In Spryker, we prioritize module API tests because they serve as the primary entry point into the module business logic. To ensure correct functionality, module API tests should cover both the facade and plugins, except for plugins that only forward the call to a Facade method.

Each module API method should have at least two test cases: a happy- and an unhappy-path scenario. Ideally, tests should cover the entire API specification.

If the arrange section of a module API test becomes too complex, consider adding targeted unit tests to ensure clarity and maintainability.

Method naming

A good test starts with a good method name, which may be subjective. At Spryker, we try to use descriptive names that describe a test does. Examples:

  • testDoSomethingShouldReturnTrueWhen…()
  • testDoSomethingShouldReturnFalseWhen…()

Three-step testing approach

A test’s method body should follow a three-step testing approach:

  1. // Arrange
  2. // Act
  3. // Assert

These inline comments give the reader of your test method a clear understanding of what exactly is happening.

Small test methods

There’re several ways to make your test methods small, easy to read and understand. When the arrange part is too big, you can use the tester class and helper classes. Move the arrange code into the generated tester class.

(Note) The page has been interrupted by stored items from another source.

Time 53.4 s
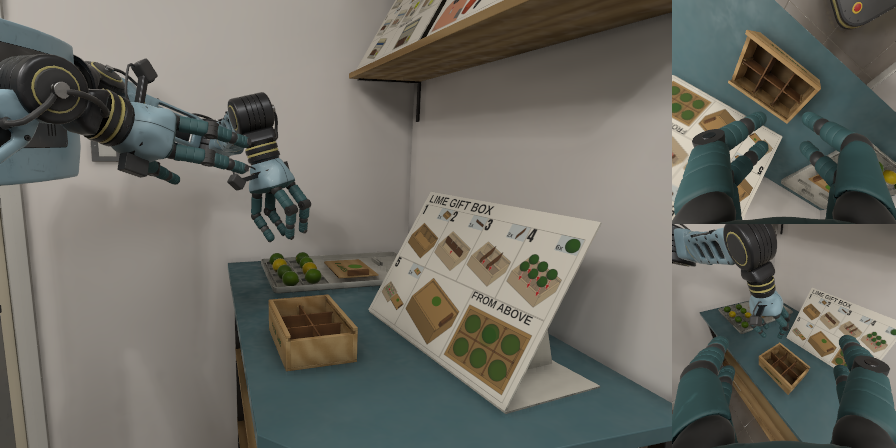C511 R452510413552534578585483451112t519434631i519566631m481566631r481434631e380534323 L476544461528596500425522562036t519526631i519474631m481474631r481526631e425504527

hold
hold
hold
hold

If you need to use the same code in different modules, you can use helpers as described in Using Another Helper in a Helper.

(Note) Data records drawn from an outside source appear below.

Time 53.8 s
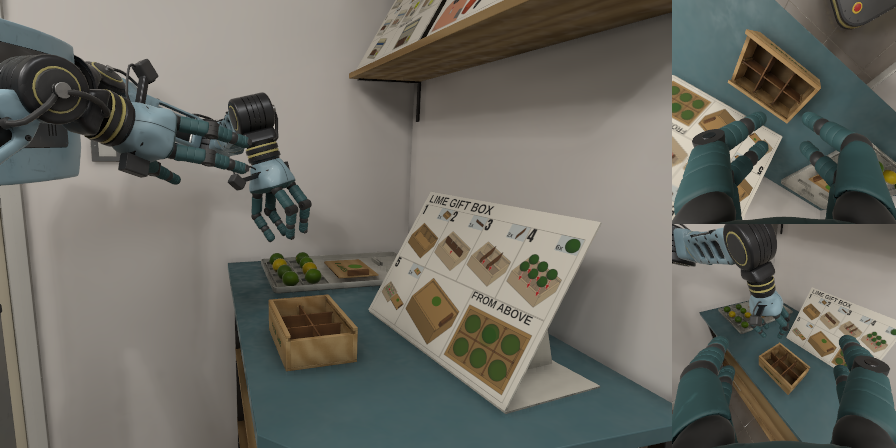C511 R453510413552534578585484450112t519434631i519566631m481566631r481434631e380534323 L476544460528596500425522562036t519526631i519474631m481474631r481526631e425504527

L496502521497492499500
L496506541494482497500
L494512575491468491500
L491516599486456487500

For an example of code that can be used in multiple modules, see CustomerTransfer in \SprykerTest\Shared\Customer\Helper\CustomerDataHelper.

Use message argument in assert* methods

PHPUnit’s assert* methods have the ability to pass a message. For example:

$this->assertTrue($result, 'Expected that the result of doSomething is "true" but "false" was returned.');

If the test failed, you will see the passed message on the console, which should make it easier to fix the broken test.

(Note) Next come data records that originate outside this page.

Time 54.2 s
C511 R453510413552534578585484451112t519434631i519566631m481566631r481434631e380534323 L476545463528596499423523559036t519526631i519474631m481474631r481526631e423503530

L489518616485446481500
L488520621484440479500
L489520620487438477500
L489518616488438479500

Use as less mocks as possible

Testing single units of your application is a good approach, however, it has some drawbacks as described in the Test API section. The more you mock, the less you really test. Besides, it’s very common to forget to update mocks, which leads to even more issues in your code.

Of course, you can mock all the dependencies of a model under test, but, most likely, that just adds unneeded overhead to your test. In many cases, let’s say at least in the happy case, your code should work with the given dependencies. Testing exceptional cases very often requires mocking to be able to test the un-happy cases. In this case, you should also try to use as little mocks as possible to get the most coverage out of a few lines of test code.

Add your own testify module

It is advised to organize your tests as well. For a simpler test setup, you should at least add your own LocatorHelper, which is enabled in your project namespace by default.

namespace PyzTest\Shared\Testify\Helper;

use SprykerTest\Shared\Testify\Helper\LocatorHelper;

class ProjectLocatorHelper extends LocatorHelper
{
    /**
     * @var array
     */
    protected $config = [
        'projectNamespaces' => [
            // add your project namespaces here
        ],
        'coreNamespaces' => [
            'SprykerShop',
            'Spryker',
        ],
    ];
}

Code coverage

Running code coverage generation with XDebug is very slow. For better performance, we recommend switching to PCOV.